To Improve Recycling, Houston Proposes "One Bin For All"
The project is designed to make recycling as simple as possible by taking the sorting process out of the hands of residents and putting it into those of various companies.
Kecia Lynn has worked as a technical writer, editor, software developer, arts administrator, summer camp director, and television host. A graduate of Case Western Reserve University and the Iowa Writers' Workshop, she is currently living in Iowa City and working on her first novel.
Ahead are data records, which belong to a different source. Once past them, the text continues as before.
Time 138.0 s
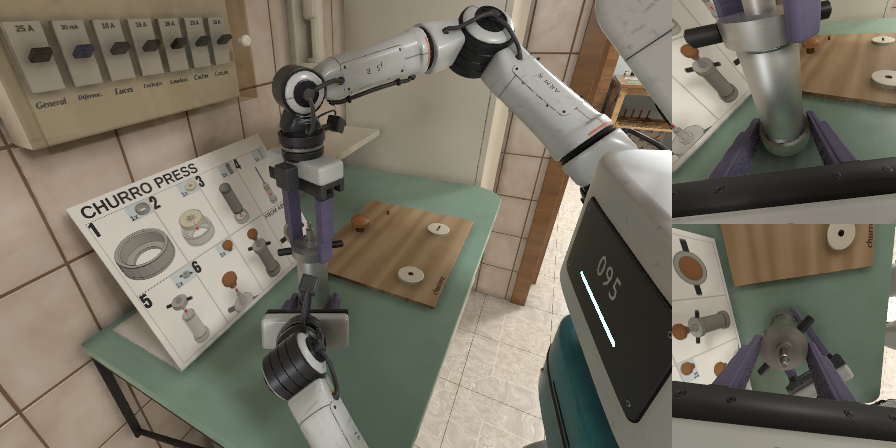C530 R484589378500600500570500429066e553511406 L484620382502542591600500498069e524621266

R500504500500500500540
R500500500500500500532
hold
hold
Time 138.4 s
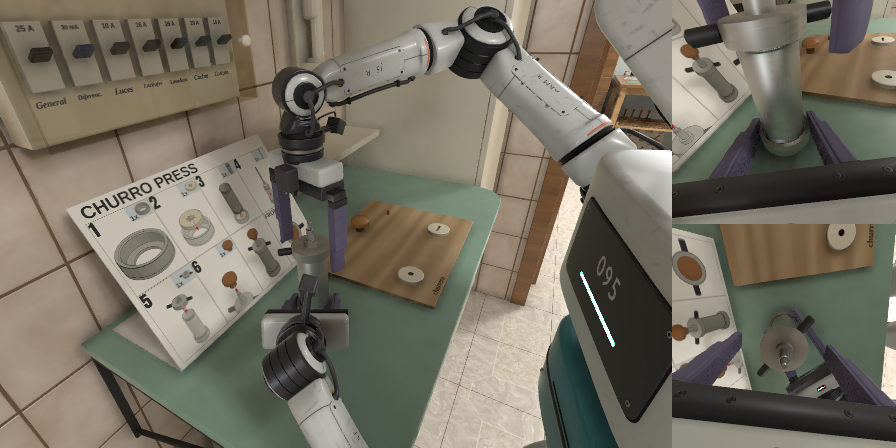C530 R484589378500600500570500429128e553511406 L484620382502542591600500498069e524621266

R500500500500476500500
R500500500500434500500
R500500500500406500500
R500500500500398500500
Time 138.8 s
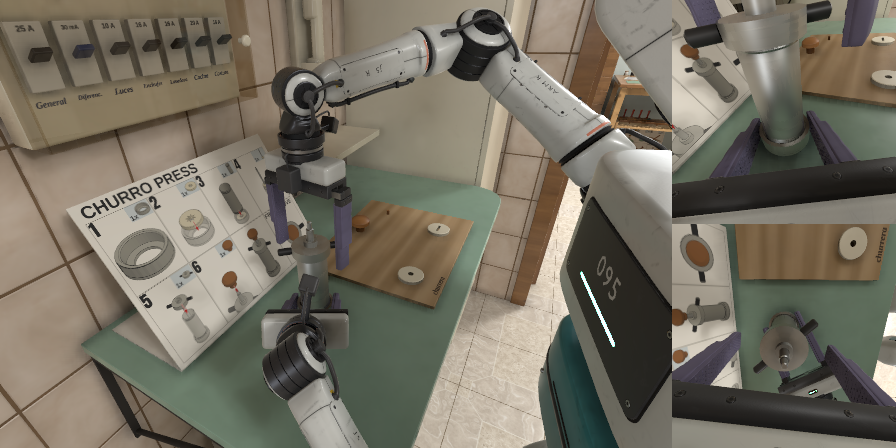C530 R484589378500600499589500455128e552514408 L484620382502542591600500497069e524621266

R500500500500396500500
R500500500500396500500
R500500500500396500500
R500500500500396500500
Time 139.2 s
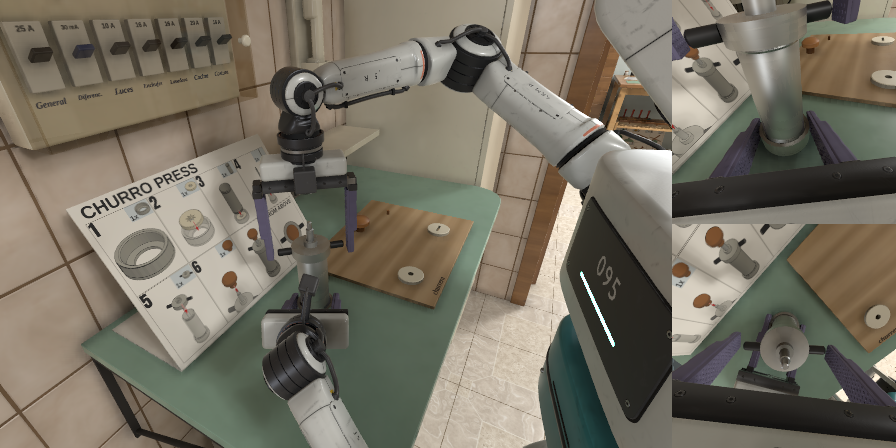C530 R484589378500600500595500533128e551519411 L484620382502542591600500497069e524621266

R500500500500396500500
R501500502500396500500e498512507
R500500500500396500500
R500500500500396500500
What's the Latest Development?
In an attempt to improve its low recycling rate, the city of Houston is preparing to launch an ambitious project titled One Bin For All "that would allow residents to toss all their trash into a single bin, let technology do all the sorting, and emerge in the end with usable products." The technology would be provided courtesy of waste-to-energy companies, most of which specialize in certain forms of waste, such as food or biomass. The project is one of 20 finalists in the Mayor's Challenge, a multimillion-dollar competition funding innovation in local governments.
What's the Big Idea?
San Francisco's highest-in-the-nation recycling rate comes courtesy of mandatory ordinances and freely available bins. Rather than go that route, Houston's sustainability director Laura Spanjian researched what other cities were doing and found that the parts of the whole were already there: "The technology to separate things out exists, but it hasn’t been used in the waste industry, it hasn’t been put together in the way we’re talking about." Later this year, the city will begin accepting proposals from companies to operate what could become the US' first "total material resource recovery facility."